In precedenza, abbiamo dimostrato che l'ippocampo non mostra alcun cambiamento della fosforilazione di CREB e dell'espressione dell'arco dopo l'estinzione dell'apprendimento della paura contestuale e, coerentemente, l'inibizione della sintesi proteica nell'ippocampo nella fase di estinzione non riesce a bloccare l'estinzione a lungo termine (Mamiya et al. , 2009). Queste osservazioni hanno sollevato la possibilità che l'ippocampo non sia necessario per l'estinzione a lungo termine.

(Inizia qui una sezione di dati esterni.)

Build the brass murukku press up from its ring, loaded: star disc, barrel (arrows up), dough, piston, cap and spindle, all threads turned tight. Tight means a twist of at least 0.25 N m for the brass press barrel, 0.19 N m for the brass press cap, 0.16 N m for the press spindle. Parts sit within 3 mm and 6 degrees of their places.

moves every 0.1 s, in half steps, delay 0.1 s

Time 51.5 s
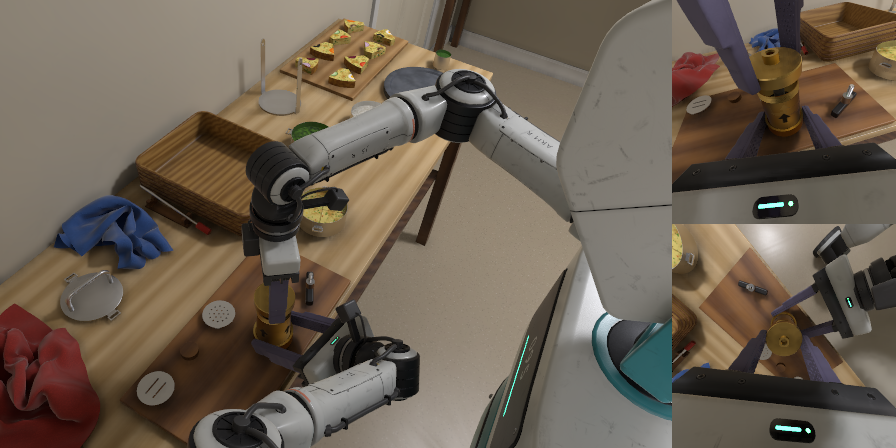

Tuttavia, abbiamo dimostrato che ERK viene attivato nell'ippocampo dopo l'estinzione dell'apprendimento della memoria IA e, in modo coerente, il blocco dell'attivazione di ERK nell'ippocampo compromette l'estinzione a lungo termine. Pertanto, le nostre attuali osservazioni indicano ruoli essenziali per l'ippocampo nell'estinzione della memoria. Insieme ai nostri risultati precedenti, suggeriamo che l'ippocampo è necessario per l'estinzione della memoria ma non per un processo simile al consolidamento per stabilizzare una "memoria di estinzione" attraverso l'attivazione dell'espressione genica.